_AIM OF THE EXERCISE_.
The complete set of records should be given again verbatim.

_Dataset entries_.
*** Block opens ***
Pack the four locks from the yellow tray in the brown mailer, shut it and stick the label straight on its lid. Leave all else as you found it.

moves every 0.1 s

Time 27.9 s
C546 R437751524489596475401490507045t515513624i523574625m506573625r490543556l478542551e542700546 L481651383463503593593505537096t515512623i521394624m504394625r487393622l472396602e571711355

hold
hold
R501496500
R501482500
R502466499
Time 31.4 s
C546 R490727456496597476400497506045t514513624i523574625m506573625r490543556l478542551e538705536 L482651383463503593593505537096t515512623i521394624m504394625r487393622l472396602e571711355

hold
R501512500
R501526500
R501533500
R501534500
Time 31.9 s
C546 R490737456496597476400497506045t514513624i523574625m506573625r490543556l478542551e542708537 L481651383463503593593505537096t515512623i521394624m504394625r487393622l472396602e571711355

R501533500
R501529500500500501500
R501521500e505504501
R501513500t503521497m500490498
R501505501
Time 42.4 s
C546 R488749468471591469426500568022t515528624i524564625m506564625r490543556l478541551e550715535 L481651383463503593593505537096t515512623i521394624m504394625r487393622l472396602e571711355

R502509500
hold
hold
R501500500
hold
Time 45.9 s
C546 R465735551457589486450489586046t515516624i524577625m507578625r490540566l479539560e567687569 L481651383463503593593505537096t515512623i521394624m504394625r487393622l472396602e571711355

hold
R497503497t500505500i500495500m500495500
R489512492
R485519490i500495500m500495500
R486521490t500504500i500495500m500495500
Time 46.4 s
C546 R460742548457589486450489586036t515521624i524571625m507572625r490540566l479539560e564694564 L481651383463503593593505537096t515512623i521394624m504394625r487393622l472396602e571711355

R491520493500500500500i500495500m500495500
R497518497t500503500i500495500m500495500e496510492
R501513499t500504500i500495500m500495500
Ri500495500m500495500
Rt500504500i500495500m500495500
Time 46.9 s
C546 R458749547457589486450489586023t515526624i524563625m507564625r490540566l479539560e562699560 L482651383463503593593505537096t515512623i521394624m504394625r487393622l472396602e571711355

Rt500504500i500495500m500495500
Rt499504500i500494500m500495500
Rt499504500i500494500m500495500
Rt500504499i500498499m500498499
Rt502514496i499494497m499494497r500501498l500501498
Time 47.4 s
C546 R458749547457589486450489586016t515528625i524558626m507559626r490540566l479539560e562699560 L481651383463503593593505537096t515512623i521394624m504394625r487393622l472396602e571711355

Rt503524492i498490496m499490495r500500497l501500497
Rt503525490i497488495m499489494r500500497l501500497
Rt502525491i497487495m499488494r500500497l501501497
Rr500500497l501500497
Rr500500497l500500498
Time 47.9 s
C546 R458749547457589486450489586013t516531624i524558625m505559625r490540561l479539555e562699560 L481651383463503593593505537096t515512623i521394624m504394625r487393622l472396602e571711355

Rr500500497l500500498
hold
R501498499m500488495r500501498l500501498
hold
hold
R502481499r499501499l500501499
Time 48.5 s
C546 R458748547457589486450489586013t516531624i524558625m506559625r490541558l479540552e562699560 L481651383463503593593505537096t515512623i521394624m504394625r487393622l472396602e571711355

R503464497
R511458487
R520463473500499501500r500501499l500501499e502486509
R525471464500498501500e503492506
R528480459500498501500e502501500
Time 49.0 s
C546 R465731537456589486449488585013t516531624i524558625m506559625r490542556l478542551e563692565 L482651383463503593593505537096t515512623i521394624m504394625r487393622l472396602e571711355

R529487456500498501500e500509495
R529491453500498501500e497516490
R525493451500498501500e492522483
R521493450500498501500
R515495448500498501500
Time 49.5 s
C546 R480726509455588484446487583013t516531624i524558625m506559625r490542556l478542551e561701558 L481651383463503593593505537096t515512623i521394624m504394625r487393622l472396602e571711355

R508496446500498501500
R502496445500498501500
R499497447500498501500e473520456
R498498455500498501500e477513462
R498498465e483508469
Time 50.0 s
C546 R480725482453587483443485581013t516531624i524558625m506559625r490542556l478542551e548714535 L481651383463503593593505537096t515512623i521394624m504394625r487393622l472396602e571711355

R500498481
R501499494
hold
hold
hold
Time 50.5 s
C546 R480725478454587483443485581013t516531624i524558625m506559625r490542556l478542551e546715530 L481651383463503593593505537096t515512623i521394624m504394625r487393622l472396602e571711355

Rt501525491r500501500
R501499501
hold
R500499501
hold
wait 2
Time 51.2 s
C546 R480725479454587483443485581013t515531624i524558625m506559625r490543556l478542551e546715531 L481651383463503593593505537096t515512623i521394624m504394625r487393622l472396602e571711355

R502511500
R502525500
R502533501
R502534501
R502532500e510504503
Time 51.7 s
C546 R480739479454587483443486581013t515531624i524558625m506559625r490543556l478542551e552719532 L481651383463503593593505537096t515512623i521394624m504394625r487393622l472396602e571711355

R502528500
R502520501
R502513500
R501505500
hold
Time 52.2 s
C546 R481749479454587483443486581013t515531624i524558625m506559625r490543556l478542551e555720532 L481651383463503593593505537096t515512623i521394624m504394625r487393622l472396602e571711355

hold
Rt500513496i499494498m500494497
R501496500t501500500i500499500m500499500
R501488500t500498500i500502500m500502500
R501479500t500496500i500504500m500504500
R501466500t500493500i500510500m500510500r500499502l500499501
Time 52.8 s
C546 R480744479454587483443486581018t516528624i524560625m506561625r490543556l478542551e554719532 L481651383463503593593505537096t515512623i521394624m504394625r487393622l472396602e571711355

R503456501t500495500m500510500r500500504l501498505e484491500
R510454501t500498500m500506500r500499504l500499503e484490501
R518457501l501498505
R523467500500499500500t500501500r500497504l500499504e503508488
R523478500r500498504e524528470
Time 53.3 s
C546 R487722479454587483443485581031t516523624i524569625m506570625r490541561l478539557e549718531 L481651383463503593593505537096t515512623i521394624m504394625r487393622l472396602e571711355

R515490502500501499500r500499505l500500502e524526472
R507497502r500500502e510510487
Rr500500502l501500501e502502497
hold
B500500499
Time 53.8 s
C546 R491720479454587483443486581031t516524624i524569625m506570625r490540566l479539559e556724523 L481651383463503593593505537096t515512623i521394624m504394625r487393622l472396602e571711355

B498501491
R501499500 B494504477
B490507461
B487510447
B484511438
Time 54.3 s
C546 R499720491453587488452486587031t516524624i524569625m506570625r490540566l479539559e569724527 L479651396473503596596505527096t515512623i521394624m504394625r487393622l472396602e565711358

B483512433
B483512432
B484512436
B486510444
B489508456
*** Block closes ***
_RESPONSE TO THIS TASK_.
Pack the four locks from the yellow tray in the brown mailer, shut it and stick the label straight on its lid. Leave all else as you found it.

moves every 0.1 s

Time 27.9 s
C546 R437751524489596475401490507045t515513624i523574625m506573625r490543556l478542551e542700546 L481651383463503593593505537096t515512623i521394624m504394625r487393622l472396602e571711355

hold
hold
R501496500
R501482500
R502466499
Time 31.4 s
C546 R490727456496597476400497506045t514513624i523574625m506573625r490543556l478542551e538705536 L482651383463503593593505537096t515512623i521394624m504394625r487393622l472396602e571711355

hold
R501512500
R501526500
R501533500
R501534500
Time 31.9 s
C546 R490737456496597476400497506045t514513624i523574625m506573625r490543556l478542551e542708537 L481651383463503593593505537096t515512623i521394624m504394625r487393622l472396602e571711355

R501533500
R501529500500500501500
R501521500e505504501
R501513500t503521497m500490498
R501505501
Time 42.4 s
C546 R488749468471591469426500568022t515528624i524564625m506564625r490543556l478541551e550715535 L481651383463503593593505537096t515512623i521394624m504394625r487393622l472396602e571711355

R502509500
hold
hold
R501500500
hold
Time 45.9 s
C546 R465735551457589486450489586046t515516624i524577625m507578625r490540566l479539560e567687569 L481651383463503593593505537096t515512623i521394624m504394625r487393622l472396602e571711355

hold
R497503497t500505500i500495500m500495500
R489512492
R485519490i500495500m500495500
R486521490t500504500i500495500m500495500
Time 46.4 s
C546 R460742548457589486450489586036t515521624i524571625m507572625r490540566l479539560e564694564 L481651383463503593593505537096t515512623i521394624m504394625r487393622l472396602e571711355

R491520493500500500500i500495500m500495500
R497518497t500503500i500495500m500495500e496510492
R501513499t500504500i500495500m500495500
Ri500495500m500495500
Rt500504500i500495500m500495500
Time 46.9 s
C546 R458749547457589486450489586023t515526624i524563625m507564625r490540566l479539560e562699560 L482651383463503593593505537096t515512623i521394624m504394625r487393622l472396602e571711355

Rt500504500i500495500m500495500
Rt499504500i500494500m500495500
Rt499504500i500494500m500495500
Rt500504499i500498499m500498499
Rt502514496i499494497m499494497r500501498l500501498
Time 47.4 s
C546 R458749547457589486450489586016t515528625i524558626m507559626r490540566l479539560e562699560 L481651383463503593593505537096t515512623i521394624m504394625r487393622l472396602e571711355

Rt503524492i498490496m499490495r500500497l501500497
Rt503525490i497488495m499489494r500500497l501500497
Rt502525491i497487495m499488494r500500497l501501497
Rr500500497l501500497
Rr500500497l500500498
Time 47.9 s
C546 R458749547457589486450489586013t516531624i524558625m505559625r490540561l479539555e562699560 L481651383463503593593505537096t515512623i521394624m504394625r487393622l472396602e571711355

Rr500500497l500500498
hold
R501498499m500488495r500501498l500501498
hold
hold
R502481499r499501499l500501499
Time 48.5 s
C546 R458748547457589486450489586013t516531624i524558625m506559625r490541558l479540552e562699560 L481651383463503593593505537096t515512623i521394624m504394625r487393622l472396602e571711355

R503464497
R511458487
R520463473500499501500r500501499l500501499e502486509
R525471464500498501500e503492506
R528480459500498501500e502501500
Time 49.0 s
C546 R465731537456589486449488585013t516531624i524558625m506559625r490542556l478542551e563692565 L482651383463503593593505537096t515512623i521394624m504394625r487393622l472396602e571711355

R529487456500498501500e500509495
R529491453500498501500e497516490
R525493451500498501500e492522483
R521493450500498501500
R515495448500498501500
Time 49.5 s
C546 R480726509455588484446487583013t516531624i524558625m506559625r490542556l478542551e561701558 L481651383463503593593505537096t515512623i521394624m504394625r487393622l472396602e571711355

R508496446500498501500
R502496445500498501500
R499497447500498501500e473520456
R498498455500498501500e477513462
R498498465e483508469
Time 50.0 s
C546 R480725482453587483443485581013t516531624i524558625m506559625r490542556l478542551e548714535 L481651383463503593593505537096t515512623i521394624m504394625r487393622l472396602e571711355

R500498481
R501499494
hold
hold
hold
Time 50.5 s
C546 R480725478454587483443485581013t516531624i524558625m506559625r490542556l478542551e546715530 L481651383463503593593505537096t515512623i521394624m504394625r487393622l472396602e571711355

Rt501525491r500501500
R501499501
hold
R500499501
hold
wait 2
Time 51.2 s
C546 R480725479454587483443485581013t515531624i524558625m506559625r490543556l478542551e546715531 L481651383463503593593505537096t515512623i521394624m504394625r487393622l472396602e571711355

R502511500
R502525500
R502533501
R502534501
R502532500e510504503
Time 51.7 s
C546 R480739479454587483443486581013t515531624i524558625m506559625r490543556l478542551e552719532 L481651383463503593593505537096t515512623i521394624m504394625r487393622l472396602e571711355

R502528500
R502520501
R502513500
R501505500
hold
Time 52.2 s
C546 R481749479454587483443486581013t515531624i524558625m506559625r490543556l478542551e555720532 L481651383463503593593505537096t515512623i521394624m504394625r487393622l472396602e571711355

hold
Rt500513496i499494498m500494497
R501496500t501500500i500499500m500499500
R501488500t500498500i500502500m500502500
R501479500t500496500i500504500m500504500
R501466500t500493500i500510500m500510500r500499502l500499501
Time 52.8 s
C546 R480744479454587483443486581018t516528624i524560625m506561625r490543556l478542551e554719532 L481651383463503593593505537096t515512623i521394624m504394625r487393622l472396602e571711355

R503456501t500495500m500510500r500500504l501498505e484491500
R510454501t500498500m500506500r500499504l500499503e484490501
R518457501l501498505
R523467500500499500500t500501500r500497504l500499504e503508488
R523478500r500498504e524528470
Time 53.3 s
C546 R487722479454587483443485581031t516523624i524569625m506570625r490541561l478539557e549718531 L481651383463503593593505537096t515512623i521394624m504394625r487393622l472396602e571711355

R515490502500501499500r500499505l500500502e524526472
R507497502r500500502e510510487
Rr500500502l501500501e502502497
hold
B500500499
Time 53.8 s
C546 R491720479454587483443486581031t516524624i524569625m506570625r490540566l479539559e556724523 L481651383463503593593505537096t515512623i521394624m504394625r487393622l472396602e571711355

B498501491
R501499500 B494504477
B490507461
B487510447
B484511438
Time 54.3 s
C546 R499720491453587488452486587031t516524624i524569625m506570625r490540566l479539559e569724527 L479651396473503596596505527096t515512623i521394624m504394625r487393622l472396602e565711358

B483512433
B483512432
B484512436
B486510444
B489508456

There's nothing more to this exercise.